We have seen that attention heads will read and write from subspaces written to by earlier attention heads, and in combination with the idea of “virtual weights” in the paper, it seems that analyzing combinations of attention heads may also prove fruitful.
MLPs
It seems that MLPs are quite difficult to interpret. Not only do they have a high-dimensional activation space, they are also highly non-linear and are full-rank. Moreover, empirical research demonstrates that individual neurons exhibit polysemanticity and superposition. However, they do make up roughly two-thirds of the parameters of modern transformers, and recent work by a mentor of mine makes some progress in MLP activations interpretability.
Conclusions
I began writing this piece with some initial assumptions about how my views on transformer interpretability were going to be changed by the “A Mathematical Framework for Transformer Circuits” paper.

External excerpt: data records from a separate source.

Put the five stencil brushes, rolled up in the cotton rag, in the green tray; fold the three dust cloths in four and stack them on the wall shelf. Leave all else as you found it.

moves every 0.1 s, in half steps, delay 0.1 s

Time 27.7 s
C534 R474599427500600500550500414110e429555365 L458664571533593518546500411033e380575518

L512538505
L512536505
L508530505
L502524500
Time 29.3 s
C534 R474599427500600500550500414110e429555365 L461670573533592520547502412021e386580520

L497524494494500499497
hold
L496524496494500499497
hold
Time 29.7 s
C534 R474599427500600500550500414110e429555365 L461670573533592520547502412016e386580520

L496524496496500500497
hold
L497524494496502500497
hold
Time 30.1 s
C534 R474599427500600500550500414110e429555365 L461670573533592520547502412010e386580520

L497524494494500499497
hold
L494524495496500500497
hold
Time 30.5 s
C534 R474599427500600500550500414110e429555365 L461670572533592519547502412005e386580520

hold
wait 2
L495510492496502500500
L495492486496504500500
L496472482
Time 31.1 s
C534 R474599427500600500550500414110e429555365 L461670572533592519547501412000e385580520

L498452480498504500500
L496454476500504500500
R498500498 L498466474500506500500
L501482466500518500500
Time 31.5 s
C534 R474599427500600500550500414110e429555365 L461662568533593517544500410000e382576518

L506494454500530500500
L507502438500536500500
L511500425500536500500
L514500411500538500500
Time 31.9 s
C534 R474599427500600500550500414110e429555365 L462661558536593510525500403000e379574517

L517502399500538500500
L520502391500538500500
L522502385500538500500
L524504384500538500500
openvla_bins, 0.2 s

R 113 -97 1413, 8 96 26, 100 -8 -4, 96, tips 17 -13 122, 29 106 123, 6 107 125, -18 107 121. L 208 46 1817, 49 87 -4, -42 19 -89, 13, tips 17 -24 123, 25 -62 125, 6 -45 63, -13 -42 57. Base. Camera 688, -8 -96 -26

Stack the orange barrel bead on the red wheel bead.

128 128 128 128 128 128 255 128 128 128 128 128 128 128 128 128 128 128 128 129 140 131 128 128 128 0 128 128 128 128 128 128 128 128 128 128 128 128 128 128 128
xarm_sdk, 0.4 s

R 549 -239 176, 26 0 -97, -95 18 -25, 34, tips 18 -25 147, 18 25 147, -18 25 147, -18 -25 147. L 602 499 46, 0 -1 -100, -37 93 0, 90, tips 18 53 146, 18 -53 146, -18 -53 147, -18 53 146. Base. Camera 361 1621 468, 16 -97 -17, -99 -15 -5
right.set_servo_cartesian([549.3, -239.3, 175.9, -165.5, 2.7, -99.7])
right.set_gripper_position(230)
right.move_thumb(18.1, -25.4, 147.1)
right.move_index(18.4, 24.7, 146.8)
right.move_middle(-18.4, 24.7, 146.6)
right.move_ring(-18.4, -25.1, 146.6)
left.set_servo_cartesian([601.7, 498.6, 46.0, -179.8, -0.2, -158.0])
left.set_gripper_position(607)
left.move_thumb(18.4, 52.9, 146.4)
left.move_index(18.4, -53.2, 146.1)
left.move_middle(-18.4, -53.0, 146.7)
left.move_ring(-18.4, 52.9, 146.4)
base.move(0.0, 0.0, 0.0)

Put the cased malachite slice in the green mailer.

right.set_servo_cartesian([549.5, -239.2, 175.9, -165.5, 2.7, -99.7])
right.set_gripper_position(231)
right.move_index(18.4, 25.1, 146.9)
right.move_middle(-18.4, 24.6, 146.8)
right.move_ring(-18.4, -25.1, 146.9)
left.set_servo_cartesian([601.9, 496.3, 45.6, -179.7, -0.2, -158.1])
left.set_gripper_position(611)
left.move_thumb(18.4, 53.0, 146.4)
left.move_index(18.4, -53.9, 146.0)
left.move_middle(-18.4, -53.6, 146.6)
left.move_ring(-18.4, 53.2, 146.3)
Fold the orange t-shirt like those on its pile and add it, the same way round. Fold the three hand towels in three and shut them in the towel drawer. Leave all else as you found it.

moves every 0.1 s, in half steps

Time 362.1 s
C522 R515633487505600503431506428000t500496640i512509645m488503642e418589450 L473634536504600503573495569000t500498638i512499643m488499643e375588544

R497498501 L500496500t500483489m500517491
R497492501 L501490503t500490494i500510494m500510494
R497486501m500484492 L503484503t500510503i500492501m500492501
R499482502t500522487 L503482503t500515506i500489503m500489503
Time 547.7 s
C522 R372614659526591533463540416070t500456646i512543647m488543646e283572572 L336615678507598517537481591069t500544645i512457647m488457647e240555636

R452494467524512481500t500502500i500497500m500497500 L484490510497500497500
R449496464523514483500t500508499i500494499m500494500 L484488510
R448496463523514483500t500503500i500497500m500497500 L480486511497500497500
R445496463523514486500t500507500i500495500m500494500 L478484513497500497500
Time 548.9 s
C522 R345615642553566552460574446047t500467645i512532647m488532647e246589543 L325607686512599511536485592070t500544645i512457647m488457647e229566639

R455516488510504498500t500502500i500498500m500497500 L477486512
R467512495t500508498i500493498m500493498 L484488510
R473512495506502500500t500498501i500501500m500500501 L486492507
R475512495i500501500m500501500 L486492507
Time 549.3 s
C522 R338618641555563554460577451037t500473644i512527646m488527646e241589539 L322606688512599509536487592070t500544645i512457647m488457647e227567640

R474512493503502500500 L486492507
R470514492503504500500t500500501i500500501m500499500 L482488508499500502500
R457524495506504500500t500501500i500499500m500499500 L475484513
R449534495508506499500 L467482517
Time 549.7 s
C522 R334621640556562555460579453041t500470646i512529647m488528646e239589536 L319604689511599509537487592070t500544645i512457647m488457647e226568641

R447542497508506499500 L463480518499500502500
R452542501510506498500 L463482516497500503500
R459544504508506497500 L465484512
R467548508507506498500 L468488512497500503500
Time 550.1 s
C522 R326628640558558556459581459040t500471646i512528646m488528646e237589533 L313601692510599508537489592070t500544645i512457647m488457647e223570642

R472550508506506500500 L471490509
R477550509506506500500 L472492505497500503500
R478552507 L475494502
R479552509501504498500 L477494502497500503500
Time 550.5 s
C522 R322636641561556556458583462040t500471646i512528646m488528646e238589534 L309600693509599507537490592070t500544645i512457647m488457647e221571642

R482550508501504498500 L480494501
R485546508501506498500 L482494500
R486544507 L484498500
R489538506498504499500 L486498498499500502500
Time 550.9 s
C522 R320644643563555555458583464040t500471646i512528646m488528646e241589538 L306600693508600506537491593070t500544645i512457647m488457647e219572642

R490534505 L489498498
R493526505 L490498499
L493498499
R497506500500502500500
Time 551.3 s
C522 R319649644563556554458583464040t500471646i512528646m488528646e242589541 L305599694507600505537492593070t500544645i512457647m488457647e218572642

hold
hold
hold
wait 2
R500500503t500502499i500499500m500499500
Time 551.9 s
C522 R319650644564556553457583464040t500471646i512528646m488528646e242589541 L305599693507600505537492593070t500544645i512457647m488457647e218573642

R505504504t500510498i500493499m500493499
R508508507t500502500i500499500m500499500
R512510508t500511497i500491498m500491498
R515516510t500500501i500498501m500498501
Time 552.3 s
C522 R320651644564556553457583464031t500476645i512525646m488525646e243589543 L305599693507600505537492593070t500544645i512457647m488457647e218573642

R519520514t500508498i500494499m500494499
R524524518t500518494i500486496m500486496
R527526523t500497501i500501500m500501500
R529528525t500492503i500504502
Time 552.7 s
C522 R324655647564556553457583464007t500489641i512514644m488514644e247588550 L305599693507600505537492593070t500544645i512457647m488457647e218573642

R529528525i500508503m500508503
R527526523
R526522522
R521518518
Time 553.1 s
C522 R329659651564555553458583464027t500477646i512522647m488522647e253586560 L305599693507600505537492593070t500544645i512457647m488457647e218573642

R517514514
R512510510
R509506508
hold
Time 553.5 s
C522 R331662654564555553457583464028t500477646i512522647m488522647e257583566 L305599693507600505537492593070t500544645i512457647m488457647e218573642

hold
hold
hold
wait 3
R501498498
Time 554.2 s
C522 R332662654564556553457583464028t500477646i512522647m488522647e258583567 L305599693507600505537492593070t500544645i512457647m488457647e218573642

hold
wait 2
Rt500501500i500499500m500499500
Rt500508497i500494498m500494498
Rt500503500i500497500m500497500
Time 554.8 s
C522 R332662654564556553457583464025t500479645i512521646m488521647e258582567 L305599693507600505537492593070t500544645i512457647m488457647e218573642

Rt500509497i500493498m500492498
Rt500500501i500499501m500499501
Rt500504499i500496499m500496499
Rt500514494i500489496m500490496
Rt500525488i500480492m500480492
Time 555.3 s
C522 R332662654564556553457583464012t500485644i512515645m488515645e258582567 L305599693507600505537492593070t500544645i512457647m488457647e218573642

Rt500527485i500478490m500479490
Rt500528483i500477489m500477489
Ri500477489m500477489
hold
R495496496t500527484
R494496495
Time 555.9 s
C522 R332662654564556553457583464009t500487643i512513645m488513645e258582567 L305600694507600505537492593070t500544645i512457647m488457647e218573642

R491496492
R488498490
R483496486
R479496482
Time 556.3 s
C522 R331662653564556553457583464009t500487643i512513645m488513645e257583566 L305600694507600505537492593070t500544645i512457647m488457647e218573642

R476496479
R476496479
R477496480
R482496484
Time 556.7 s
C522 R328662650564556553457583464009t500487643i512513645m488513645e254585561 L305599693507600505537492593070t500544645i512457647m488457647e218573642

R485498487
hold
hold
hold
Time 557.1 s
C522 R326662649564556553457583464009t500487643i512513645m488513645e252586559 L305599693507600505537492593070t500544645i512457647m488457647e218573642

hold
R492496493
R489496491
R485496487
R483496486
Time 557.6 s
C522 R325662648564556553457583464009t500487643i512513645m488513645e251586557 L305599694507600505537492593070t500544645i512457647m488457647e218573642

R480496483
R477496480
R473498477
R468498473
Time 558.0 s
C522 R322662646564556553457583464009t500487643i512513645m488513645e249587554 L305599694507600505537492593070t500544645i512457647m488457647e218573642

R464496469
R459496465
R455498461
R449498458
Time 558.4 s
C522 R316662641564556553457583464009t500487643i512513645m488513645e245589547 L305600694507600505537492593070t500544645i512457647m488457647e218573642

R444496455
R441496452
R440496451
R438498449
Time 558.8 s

I especially thought that attention head subspace interpretability and attention composition were going to be much more significant, although I’m still quite hopeful that I might find something interesting if I keep digging. I didn’t really touch on trigram statistics and induction heads, which were pretty significant in the original paper, mostly because I don’t really feel like they have that much significance in larger models other than being proof-of-concept of circuit-finding in large models. Regardless, writing through this blog post did help me think about what seemed promising in transformer interpretability research, although I suspect that I will probably return to this topic soon as I consider what topics I really care about exploring in mechanistic interpretability.